The brilliance of Janicza Bravo’s Lemon is clear juxtaposed against another IFF Boston pick – the Alison Brie-Aubrey Plaza vehicle The Little Hours. Both films play in an absurdist sandbox, boosted by stacked casts in the vein of Wet Hot American Summer. Both have ties to the L.A. alternative comedy scene and directly reflect the sensibilities of their respective stars, Brett Gelman and Plaza. These prima-facie similarities notwithstanding, The Little Hours’s derivative, juvenile attempts at absurdist comedy shone a bright light upon Bravo’s wholly unique, original, and stylish Lemon.
Lemon is the odd Wes Anderson pastiche – it brings to mind The Royal Tenenbaums in particular – that quickly develops its own essence, not least because it unexpectedly uses its Andersonian formalism and quirk to examine familial psychosis.
And who better to be at the center of a film about psychosis than Bravo’s husband, the delightfully unhinged comedian, Brett Gelman. Gelman plays ‘crazy’ well, with regularity and great relish. Here, he plays Isaac, an aging acting coach and commercial actor whose wife (Judy Greer) is not-so-subtly cheating on him. He’s obsessed with one of his pupils, Alex (played by Michael Cera, in perhaps his funniest performance to date), aggressively insinuating himself into Alex’s life whenever possible.
The film deals with the unraveling of Isaac’s life and mind as it becomes ever more obvious that his relationship is over and his acting career is kaput. Throughout, Gelman plays Isaac with a fierce, scary intensity. At a photoshoot (run by the great Megan Mullally), Isaac awkwardly asks for (and somehow receives) the telephone number of Cleo (Nia Long), a pretty makeup artist. Their relationship develops from there, and while Isaac never does anything explicitly villainous, it’s difficult not to fear for Cleo’s safety until the very end.
What is wonderful about Lemon is that it keeps that darkness close to its chest until about the halfway mark. For the first forty-five minutes or so, it’s just an oddly strange bit of Wes Andersonian twee, full of pastel colors and long panning shots and symmetrical imagery. As the story develops, however, you begin to realize that while it’s not made explicit, Isaac is completely deranged – as are the people who surround him.
The most inspired sequence in Lemon comes a substantial ways into the film when Isaac attends his parents’ Passover Seder.

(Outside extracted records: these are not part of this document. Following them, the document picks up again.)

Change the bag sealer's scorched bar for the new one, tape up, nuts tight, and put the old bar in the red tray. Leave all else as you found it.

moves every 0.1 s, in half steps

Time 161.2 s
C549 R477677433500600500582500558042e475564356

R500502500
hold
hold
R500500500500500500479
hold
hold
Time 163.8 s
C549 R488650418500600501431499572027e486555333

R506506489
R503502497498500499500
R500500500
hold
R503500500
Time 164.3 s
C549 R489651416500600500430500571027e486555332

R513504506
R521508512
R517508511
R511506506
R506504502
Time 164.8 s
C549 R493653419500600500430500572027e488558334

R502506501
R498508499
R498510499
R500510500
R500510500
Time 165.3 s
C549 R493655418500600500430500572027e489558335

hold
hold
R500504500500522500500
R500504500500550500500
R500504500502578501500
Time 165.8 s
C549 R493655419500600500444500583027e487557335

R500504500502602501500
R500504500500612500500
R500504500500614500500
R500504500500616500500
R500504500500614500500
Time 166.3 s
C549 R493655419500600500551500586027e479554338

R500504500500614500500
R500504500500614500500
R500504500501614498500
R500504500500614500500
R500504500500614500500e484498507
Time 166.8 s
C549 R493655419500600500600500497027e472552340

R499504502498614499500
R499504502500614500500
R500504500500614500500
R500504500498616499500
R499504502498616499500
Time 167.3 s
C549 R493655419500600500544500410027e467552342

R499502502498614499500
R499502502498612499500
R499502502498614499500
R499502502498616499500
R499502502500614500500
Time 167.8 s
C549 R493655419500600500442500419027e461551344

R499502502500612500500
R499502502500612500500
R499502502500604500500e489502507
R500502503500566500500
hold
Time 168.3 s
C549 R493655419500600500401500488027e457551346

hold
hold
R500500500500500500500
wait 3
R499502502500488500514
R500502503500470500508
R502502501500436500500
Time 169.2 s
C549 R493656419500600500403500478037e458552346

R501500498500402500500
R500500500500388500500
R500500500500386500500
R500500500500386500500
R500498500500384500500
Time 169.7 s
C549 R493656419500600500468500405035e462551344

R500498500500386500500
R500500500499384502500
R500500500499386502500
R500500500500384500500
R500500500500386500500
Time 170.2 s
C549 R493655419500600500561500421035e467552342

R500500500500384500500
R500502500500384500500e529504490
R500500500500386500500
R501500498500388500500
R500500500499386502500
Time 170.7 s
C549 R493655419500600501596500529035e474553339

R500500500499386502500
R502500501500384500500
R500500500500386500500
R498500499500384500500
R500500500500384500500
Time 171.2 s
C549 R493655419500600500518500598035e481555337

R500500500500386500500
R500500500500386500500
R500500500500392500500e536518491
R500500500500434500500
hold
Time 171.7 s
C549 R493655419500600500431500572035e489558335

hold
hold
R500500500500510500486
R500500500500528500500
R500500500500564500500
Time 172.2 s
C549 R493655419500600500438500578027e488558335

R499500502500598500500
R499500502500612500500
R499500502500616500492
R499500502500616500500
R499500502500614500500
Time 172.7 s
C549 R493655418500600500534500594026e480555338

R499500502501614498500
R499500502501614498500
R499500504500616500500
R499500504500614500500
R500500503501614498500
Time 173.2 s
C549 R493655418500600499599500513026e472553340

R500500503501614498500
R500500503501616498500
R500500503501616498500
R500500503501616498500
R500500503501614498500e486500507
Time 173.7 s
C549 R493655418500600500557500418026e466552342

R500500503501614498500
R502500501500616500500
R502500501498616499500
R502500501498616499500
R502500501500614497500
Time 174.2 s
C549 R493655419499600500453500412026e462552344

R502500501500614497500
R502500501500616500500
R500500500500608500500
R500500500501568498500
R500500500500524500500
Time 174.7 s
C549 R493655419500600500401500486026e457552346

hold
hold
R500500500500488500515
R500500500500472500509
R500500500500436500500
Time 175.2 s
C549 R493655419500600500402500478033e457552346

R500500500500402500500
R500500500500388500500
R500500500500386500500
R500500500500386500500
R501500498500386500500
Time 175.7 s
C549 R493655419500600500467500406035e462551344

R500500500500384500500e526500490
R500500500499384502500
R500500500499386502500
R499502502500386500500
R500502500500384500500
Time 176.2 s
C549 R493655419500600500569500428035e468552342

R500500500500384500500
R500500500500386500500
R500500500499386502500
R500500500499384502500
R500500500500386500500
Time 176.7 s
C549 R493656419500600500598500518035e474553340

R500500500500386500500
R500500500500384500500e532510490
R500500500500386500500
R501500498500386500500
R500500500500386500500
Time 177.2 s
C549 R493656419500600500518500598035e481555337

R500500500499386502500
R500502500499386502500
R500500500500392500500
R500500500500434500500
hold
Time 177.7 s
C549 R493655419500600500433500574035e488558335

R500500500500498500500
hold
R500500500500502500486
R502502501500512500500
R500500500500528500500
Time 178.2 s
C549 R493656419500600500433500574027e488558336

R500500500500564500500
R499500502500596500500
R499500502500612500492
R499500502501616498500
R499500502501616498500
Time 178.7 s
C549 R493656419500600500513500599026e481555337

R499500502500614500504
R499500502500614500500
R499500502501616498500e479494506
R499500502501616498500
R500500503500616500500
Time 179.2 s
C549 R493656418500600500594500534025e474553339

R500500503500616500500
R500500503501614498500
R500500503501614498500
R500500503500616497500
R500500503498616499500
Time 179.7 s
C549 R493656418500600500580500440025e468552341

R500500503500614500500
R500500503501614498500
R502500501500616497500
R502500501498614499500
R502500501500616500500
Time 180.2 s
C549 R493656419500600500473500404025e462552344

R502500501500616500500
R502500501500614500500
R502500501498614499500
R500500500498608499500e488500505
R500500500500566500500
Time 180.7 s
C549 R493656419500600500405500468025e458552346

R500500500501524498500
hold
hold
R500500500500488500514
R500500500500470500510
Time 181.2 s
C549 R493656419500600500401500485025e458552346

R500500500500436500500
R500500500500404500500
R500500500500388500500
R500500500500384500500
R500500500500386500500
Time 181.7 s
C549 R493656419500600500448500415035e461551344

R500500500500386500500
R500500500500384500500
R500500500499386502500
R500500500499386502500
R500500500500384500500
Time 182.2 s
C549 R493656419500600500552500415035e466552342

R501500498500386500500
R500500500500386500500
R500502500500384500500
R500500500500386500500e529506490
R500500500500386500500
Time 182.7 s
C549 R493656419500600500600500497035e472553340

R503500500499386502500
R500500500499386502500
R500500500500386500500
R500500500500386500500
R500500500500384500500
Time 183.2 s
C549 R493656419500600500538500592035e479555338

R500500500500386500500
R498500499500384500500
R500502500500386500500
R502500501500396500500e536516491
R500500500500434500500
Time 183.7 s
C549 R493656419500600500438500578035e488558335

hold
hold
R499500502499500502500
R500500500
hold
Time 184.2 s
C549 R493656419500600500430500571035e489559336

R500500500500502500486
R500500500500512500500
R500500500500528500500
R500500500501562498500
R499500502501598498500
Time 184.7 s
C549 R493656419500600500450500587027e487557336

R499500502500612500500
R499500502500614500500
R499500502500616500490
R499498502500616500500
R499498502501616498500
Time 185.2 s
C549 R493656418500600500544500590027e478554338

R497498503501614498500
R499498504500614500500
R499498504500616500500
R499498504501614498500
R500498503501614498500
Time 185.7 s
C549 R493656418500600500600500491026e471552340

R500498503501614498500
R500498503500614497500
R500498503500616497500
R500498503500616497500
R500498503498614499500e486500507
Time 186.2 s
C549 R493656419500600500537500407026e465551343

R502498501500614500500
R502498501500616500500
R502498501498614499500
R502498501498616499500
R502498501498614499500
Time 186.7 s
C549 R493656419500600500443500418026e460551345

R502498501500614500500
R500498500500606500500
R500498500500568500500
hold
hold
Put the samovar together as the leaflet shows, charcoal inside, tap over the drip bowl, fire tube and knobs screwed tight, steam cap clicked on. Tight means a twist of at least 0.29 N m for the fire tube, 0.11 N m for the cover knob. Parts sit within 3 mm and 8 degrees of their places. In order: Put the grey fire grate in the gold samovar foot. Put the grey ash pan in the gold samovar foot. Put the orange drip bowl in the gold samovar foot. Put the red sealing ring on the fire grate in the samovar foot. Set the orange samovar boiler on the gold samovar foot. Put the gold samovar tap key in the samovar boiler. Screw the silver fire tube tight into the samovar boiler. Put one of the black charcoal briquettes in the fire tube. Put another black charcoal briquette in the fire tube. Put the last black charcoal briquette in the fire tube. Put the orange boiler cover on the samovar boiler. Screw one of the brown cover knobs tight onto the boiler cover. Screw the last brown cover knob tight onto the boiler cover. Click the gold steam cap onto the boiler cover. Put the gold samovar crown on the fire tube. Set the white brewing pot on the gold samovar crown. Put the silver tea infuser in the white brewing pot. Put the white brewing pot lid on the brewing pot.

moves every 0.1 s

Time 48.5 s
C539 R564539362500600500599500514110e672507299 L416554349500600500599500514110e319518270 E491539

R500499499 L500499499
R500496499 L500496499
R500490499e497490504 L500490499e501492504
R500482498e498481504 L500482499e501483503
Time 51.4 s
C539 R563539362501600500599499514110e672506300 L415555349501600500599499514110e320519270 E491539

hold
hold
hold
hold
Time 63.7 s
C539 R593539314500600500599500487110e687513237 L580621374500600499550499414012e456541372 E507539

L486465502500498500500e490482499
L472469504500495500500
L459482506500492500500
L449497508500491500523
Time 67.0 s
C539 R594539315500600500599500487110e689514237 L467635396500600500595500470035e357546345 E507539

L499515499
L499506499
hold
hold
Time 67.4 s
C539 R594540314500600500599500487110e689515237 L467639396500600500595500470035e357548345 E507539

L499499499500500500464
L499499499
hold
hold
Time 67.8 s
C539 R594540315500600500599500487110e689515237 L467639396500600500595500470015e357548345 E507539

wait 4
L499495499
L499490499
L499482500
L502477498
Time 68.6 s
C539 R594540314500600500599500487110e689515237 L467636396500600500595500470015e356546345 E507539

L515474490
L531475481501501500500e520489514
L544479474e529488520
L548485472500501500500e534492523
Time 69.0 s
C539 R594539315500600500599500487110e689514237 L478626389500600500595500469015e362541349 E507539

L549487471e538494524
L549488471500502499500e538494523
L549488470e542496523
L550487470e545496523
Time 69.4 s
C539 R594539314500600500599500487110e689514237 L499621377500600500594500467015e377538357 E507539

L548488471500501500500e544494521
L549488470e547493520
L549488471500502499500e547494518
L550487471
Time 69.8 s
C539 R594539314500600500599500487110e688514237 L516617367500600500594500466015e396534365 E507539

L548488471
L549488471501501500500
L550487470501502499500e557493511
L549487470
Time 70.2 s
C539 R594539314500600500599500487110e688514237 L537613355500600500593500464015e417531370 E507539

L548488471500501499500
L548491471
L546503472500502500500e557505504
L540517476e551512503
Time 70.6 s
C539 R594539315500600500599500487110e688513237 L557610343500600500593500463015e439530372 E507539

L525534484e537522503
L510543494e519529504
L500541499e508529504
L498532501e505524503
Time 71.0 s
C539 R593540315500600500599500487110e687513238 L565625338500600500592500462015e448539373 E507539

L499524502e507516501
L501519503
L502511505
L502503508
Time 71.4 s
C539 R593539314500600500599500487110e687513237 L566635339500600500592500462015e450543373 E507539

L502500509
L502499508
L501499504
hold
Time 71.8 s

We meet Isaac’s parents (Fred Melamed and Rhea Perlman), his siblings (Shiri Appleby and Martin Starr), and his old therapist/family friend, Dr. Gold (David Paymer). You see what I mean about Lemon having a bizarrely stacked cast? Appleby is charming and delightful as usual, playing Ruthie – perhaps the only of the three siblings to appear a fully functional member of society. Starr plays Adam, and if you’ve seen Martin Starr in anything else you pretty much know what you’re gonna get here – and that it’ll be hilarious. Adam is married with children, and his wife – one of the funniest characters in the film (itself a bold choice on Bravo’s part) – is, evidently, severely mentally ill, not seeming to process anything and breaking dishes at random.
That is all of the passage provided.